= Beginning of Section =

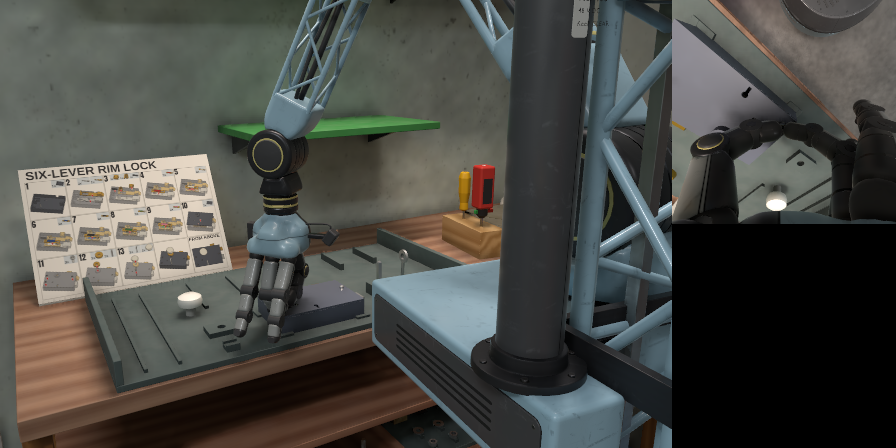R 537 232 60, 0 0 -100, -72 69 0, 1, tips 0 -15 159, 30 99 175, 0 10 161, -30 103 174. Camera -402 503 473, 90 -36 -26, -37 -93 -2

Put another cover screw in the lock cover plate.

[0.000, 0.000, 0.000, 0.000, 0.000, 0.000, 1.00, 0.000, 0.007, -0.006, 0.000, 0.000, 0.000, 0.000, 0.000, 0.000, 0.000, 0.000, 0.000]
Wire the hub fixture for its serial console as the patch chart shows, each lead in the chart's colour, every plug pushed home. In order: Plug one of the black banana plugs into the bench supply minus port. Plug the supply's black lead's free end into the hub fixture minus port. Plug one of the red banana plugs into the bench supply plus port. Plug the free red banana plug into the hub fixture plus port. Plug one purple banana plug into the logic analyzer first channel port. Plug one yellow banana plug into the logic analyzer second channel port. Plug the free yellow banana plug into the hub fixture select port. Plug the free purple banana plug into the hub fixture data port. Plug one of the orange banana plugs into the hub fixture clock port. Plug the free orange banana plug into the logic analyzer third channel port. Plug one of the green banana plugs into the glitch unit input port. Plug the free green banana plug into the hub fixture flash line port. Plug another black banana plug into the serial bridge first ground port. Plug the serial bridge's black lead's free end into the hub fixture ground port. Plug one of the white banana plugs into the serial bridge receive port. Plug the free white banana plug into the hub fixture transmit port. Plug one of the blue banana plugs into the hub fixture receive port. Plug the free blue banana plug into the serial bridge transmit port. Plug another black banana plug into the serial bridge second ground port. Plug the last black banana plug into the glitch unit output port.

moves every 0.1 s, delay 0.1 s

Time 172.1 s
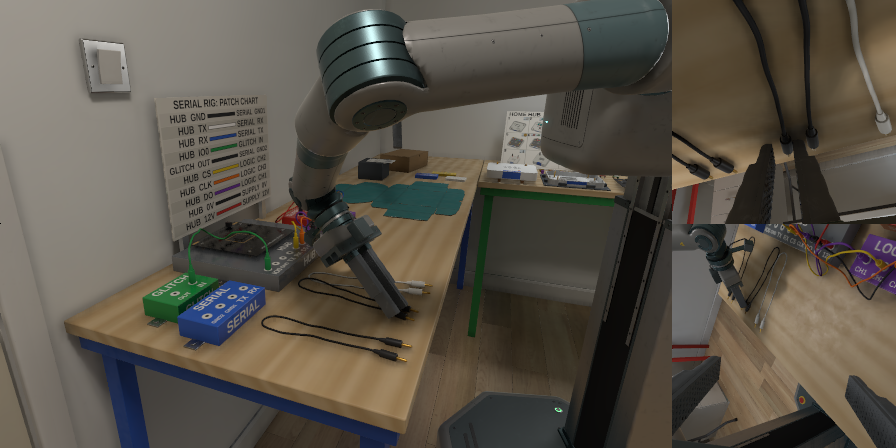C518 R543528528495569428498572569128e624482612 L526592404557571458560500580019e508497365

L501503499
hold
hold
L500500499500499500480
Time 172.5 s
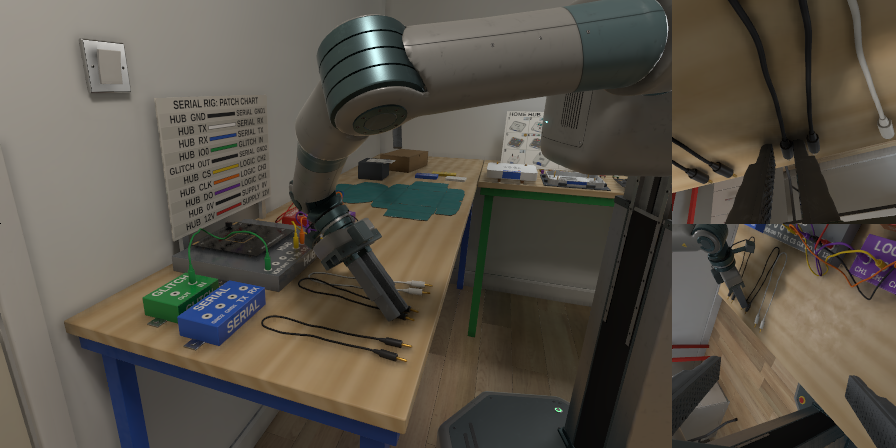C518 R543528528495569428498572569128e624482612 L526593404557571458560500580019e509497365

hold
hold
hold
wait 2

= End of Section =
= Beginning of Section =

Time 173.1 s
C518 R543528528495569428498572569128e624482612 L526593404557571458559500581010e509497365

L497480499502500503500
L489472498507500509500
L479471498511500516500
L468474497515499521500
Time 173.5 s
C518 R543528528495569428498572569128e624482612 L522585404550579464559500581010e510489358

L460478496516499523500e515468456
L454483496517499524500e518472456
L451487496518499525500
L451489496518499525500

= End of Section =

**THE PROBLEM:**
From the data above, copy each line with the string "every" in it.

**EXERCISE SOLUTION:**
Wire the hub fixture for its serial console as the patch chart shows, each lead in the chart's colour, every plug pushed home. In order: Plug one of the black banana plugs into the bench supply minus port. Plug the supply's black lead's free end into the hub fixture minus port. Plug one of the red banana plugs into the bench supply plus port. Plug the free red banana plug into the hub fixture plus port. Plug one purple banana plug into the logic analyzer first channel port. Plug one yellow banana plug into the logic analyzer second channel port. Plug the free yellow banana plug into the hub fixture select port. Plug the free purple banana plug into the hub fixture data port. Plug one of the orange banana plugs into the hub fixture clock port. Plug the free orange banana plug into the logic analyzer third channel port. Plug one of the green banana plugs into the glitch unit input port. Plug the free green banana plug into the hub fixture flash line port. Plug another black banana plug into the serial bridge first ground port. Plug the serial bridge's black lead's free end into the hub fixture ground port. Plug one of the white banana plugs into the serial bridge receive port. Plug the free white banana plug into the hub fixture transmit port. Plug one of the blue banana plugs into the hub fixture receive port. Plug the free blue banana plug into the serial bridge transmit port. Plug another black banana plug into the serial bridge second ground port. Plug the last black banana plug into the glitch unit output port.
moves every 0.1 s, delay 0.1 s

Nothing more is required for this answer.